В курганах нередко встречаются атрибуты, означенные в проводах Масленицы. Это столбы и колеса, человекоподобные стелы (иногда с лысинами, вроде Керносовского идола), и, наконец, многочисленные трупосожжения, вроде обнаруженных на вершине Высокой Могилы или в Скворцовском кургане. С Масленицей сопоставимы ведийские Пуруша и Вишну. Последний, как мы уже знаем, в начале года закручивал дни, "как вертящееся колесо", и представал в облике Шипивишты — лысого старца, а под конец года становился "Достигающим во все стороны" и шагал в пламени костра к Солнцу... Но известны и весьма близкие соответствия Масленице. Они обнаружены в кучах золы между курганами недалеко от Полтавы.
Один из этих зольников тщательно исследован И. И. Ляпушкиным и объяснен впоследствии Б. А. Рыбаковым.
В южной части находилась знакомая уже нам по причерноморским курганам воронка, заполненная костями жертвенных животных, битой посудой и другими остатками пира. Севернее располагалось около полутора десятков вырытых в земле гигантских лебедей. Все это было перекрыто грандиозным, вероятно двухразовым, кострищем, в котором сожгли многие сотни снопов соломы. Среди золы найдены кости людей, в том числе совершенно целый скелет... К важному выводу приводит анализ найденных в кострище бытовых предметов: они указывают, что топливо сносилось с разных, очевидно со всех, дворов одного или нескольких поселений.
Завершая знакомство с древними формами героизма, отметим их общие качества.
Герои обретали бессмертие. На примерах причерноморских курганов и индоарийской "Ригведы" мы уже знакомы с двумя направлениями его обретения: "выйти за пределы года" и "стать на путь богов", приобщаясь к подземным водам или небесным светилам.
Герои обожествлялись. В зависимости от того, куда они направлялись обрядом: вниз или вверх, к зимнему или летнему солнцестоянию, под землю или на небо, они уподоблялись асурам или дэвам. Существенных противоречий между этими полюсами тогда еще не было, признавалась необходимость того и другого. Да и сам человек считался ничуть не слабее сверхъестественных сил, каждая из которых была могущественна лишь в своем ведомстве, но мудрый смертный способен был связать или же развязать ее с другими, достигая тем самым желаемого. Верховное управление природными связями герой оставлял за собой и отнюдь не раболепствовал перед ними — вот в чем коренное отличие "божественного человека" первобытной эпохи от "божьих людей" последующих классовых обществ.
Герои самоотрекались. В первобытную эпоху человек был вообще растворен в коллективе, а если и занимал особое место, то только лишь потому, что это место необходимо было всему коллективу и кто-то должен был его занимать. Выделение личности стало проявлением растущих противоречий, одним из показателей распада первобытной гармонии и предвестником социального расслоения.
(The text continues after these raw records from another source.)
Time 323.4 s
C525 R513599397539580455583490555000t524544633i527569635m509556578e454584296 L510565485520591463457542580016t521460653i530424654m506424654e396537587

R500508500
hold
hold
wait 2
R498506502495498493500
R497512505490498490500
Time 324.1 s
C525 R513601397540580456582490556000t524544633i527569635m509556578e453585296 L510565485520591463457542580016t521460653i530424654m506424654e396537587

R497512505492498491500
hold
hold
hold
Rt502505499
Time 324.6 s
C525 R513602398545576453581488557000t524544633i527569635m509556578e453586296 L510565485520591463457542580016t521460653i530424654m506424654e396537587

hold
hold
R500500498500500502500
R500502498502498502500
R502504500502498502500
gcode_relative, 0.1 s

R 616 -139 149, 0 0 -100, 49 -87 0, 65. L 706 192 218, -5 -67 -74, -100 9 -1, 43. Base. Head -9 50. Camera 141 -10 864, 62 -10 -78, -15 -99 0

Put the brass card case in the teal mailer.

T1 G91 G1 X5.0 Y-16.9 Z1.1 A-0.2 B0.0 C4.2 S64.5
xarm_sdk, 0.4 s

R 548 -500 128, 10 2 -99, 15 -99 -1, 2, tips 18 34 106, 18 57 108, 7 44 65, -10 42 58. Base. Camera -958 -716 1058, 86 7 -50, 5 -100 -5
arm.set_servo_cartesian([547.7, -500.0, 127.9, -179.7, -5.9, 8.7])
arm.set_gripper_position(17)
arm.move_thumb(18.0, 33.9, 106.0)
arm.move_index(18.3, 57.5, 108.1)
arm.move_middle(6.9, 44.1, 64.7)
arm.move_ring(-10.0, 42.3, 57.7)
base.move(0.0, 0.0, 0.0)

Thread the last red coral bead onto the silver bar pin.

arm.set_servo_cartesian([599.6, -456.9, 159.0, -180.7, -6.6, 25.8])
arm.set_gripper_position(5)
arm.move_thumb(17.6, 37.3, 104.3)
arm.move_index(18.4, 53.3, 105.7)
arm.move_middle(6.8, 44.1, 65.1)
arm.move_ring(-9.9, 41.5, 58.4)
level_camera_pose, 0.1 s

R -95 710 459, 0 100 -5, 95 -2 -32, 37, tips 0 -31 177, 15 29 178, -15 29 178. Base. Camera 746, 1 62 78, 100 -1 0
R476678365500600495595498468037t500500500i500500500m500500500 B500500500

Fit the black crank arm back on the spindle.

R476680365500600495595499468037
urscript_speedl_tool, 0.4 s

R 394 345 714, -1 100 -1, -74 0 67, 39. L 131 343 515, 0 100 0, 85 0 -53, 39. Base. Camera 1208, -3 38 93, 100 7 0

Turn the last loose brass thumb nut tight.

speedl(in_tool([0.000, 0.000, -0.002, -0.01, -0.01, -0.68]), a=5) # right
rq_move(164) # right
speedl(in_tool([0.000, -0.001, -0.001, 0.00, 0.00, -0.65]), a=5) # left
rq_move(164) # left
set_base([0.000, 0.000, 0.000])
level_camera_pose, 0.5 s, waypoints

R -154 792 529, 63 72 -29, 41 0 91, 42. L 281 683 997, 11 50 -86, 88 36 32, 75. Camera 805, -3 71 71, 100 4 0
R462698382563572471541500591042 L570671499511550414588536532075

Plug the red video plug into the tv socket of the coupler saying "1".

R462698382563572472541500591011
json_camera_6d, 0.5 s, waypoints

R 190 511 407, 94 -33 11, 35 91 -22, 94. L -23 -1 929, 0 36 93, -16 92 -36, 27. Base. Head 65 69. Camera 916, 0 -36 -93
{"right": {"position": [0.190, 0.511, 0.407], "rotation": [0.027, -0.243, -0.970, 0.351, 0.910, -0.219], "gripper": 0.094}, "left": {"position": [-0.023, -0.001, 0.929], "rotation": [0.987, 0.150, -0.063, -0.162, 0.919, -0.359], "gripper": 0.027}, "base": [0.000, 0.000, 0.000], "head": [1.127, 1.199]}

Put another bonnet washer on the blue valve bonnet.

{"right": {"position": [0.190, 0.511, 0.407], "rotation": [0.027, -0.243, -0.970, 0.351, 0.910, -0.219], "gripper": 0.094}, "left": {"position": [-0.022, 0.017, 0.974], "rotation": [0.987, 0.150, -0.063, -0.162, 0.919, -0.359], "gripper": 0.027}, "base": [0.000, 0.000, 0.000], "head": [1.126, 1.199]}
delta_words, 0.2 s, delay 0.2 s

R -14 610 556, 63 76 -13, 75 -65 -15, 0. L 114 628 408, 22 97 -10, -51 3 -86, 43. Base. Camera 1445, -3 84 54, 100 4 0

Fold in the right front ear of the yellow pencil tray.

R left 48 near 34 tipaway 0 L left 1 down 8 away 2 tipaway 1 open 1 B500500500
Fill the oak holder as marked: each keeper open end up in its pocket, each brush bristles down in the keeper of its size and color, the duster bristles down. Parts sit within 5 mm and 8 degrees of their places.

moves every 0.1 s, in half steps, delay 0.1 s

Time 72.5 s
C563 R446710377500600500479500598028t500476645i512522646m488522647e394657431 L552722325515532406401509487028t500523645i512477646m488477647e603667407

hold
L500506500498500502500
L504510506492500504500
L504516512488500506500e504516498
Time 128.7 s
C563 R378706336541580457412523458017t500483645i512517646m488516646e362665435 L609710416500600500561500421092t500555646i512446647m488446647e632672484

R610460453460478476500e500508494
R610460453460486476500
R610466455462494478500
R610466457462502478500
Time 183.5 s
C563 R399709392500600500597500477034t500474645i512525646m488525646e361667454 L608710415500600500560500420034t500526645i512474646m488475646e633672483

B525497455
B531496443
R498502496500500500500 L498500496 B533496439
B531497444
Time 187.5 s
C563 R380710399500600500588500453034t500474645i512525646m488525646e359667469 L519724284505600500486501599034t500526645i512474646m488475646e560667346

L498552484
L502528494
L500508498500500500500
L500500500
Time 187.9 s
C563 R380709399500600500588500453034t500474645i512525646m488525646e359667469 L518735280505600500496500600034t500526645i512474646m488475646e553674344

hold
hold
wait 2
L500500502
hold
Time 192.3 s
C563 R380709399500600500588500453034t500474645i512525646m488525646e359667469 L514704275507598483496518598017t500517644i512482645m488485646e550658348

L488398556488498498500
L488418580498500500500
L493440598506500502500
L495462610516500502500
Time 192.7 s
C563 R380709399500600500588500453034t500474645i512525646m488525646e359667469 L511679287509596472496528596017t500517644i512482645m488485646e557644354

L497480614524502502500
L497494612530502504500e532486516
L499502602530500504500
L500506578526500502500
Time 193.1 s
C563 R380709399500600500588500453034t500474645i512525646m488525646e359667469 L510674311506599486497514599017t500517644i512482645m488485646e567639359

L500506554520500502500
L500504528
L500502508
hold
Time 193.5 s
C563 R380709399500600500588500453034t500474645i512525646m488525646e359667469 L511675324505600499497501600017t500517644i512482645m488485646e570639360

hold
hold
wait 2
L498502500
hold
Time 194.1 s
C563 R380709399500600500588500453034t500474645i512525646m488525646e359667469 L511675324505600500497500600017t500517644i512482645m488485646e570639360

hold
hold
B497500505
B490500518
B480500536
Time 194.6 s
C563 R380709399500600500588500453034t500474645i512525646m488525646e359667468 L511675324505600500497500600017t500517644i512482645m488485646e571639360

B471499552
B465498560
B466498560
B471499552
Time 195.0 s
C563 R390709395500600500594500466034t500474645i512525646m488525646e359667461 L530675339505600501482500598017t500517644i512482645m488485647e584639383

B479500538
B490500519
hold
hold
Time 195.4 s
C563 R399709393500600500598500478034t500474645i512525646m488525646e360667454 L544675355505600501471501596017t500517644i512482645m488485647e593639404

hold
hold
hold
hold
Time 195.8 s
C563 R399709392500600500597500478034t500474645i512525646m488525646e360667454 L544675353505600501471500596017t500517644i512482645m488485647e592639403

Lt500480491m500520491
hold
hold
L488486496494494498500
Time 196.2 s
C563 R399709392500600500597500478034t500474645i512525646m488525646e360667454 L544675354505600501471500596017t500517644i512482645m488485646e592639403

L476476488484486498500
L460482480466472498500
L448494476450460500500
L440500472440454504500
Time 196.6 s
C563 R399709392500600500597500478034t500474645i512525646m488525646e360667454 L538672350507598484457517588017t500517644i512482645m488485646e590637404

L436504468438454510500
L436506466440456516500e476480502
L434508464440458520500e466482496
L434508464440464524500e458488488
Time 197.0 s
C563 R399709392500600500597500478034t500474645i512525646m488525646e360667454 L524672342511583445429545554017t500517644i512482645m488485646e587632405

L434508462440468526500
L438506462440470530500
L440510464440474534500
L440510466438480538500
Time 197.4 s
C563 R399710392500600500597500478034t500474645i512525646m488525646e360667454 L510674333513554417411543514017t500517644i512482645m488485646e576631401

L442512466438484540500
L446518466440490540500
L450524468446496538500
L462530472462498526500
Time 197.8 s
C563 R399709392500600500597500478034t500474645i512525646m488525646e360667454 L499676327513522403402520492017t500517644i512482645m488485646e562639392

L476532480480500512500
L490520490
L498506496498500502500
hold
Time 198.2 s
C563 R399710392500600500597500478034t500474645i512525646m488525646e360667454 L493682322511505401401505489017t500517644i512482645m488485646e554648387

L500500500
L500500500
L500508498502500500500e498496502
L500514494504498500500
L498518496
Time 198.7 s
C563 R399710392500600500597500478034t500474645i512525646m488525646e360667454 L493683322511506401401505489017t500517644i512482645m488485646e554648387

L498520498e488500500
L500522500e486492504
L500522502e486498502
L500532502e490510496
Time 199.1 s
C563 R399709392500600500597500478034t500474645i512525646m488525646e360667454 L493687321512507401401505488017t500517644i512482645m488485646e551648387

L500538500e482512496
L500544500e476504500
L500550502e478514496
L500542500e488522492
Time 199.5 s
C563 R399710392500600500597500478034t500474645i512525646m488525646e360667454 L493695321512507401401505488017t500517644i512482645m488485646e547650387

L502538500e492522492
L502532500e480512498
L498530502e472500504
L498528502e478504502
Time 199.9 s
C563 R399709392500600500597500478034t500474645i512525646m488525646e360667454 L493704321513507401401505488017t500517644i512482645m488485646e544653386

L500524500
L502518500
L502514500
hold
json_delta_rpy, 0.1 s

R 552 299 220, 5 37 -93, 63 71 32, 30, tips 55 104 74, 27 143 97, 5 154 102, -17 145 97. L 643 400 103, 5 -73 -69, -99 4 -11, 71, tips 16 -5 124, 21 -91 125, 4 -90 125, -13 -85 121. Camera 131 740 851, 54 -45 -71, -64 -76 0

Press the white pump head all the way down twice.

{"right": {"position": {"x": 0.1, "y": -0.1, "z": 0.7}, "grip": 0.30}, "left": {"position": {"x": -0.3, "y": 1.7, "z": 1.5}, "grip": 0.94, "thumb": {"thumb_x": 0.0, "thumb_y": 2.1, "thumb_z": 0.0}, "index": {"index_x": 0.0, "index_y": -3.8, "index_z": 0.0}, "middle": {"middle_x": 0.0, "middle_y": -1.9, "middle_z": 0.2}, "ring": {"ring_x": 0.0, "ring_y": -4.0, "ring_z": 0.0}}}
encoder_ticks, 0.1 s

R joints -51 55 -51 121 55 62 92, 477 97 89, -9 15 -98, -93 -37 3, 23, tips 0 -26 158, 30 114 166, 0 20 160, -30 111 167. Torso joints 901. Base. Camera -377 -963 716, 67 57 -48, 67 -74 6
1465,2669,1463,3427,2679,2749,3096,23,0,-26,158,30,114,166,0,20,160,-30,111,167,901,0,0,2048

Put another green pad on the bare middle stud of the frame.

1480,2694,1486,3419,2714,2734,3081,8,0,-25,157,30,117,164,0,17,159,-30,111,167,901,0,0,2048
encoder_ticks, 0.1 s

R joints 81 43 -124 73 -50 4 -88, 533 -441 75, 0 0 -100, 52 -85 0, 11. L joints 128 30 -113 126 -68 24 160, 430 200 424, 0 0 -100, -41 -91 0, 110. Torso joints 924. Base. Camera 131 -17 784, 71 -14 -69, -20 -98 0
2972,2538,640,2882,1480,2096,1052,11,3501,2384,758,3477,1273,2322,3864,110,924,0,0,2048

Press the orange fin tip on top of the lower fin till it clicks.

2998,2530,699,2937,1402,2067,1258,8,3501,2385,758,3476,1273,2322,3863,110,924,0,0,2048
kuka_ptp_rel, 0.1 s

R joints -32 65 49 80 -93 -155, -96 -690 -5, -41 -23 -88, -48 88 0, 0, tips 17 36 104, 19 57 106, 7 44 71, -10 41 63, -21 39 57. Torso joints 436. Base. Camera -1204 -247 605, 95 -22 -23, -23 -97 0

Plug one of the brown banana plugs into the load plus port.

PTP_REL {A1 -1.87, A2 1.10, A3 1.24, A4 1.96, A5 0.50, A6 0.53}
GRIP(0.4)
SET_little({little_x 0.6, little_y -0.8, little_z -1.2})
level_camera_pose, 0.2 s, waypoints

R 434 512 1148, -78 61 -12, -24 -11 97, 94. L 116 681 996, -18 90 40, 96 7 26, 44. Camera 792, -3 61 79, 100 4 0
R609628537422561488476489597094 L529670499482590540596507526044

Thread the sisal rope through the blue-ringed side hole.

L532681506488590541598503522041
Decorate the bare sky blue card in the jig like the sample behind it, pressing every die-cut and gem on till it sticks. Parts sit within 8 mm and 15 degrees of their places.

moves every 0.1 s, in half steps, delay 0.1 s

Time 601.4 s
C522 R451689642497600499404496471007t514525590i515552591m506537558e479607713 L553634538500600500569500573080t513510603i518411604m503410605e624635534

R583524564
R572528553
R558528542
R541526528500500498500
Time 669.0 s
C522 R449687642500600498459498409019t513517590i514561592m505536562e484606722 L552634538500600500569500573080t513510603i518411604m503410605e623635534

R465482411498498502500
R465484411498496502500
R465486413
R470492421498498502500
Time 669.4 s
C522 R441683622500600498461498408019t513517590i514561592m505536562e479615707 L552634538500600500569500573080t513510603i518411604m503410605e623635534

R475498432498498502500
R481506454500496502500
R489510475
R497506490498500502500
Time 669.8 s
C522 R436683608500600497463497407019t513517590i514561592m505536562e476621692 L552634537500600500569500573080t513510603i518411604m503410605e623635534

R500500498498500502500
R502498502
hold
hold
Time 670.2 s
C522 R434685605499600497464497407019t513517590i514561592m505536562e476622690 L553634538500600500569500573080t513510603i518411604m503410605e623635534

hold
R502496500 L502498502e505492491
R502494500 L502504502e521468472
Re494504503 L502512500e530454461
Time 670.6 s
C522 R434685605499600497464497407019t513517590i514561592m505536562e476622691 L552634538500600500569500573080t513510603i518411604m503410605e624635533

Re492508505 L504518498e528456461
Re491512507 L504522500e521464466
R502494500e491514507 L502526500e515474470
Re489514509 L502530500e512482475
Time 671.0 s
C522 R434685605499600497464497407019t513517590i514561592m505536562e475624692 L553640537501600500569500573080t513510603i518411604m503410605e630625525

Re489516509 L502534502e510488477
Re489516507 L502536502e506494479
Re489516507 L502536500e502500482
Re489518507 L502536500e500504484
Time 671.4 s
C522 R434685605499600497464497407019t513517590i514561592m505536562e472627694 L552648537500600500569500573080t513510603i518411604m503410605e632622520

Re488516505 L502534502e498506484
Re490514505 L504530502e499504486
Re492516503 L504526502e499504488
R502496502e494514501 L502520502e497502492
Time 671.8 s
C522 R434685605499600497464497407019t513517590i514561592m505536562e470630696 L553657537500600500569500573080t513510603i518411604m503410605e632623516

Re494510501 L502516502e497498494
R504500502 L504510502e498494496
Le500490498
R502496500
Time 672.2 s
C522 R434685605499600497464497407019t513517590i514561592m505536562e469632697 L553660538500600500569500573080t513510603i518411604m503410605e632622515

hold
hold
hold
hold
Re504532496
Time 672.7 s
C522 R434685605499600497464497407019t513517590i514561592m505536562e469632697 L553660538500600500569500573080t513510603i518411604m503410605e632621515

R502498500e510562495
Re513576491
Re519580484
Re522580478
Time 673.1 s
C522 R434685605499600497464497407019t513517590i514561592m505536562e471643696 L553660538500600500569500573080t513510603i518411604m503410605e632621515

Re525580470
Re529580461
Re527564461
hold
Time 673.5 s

Первые индивидуальности имели два выхода для своей реализации: изгнание из общины и самоотвержен-ное служение ее интересам. И то и другое вело к гибели: изгои не могли существовать в одиночку, самоотверженность же кончалась ритуальным самопожертвованием... Выходами из этих тупиков стало развитие, с одной стороны, рабства, а с другой — кастовости.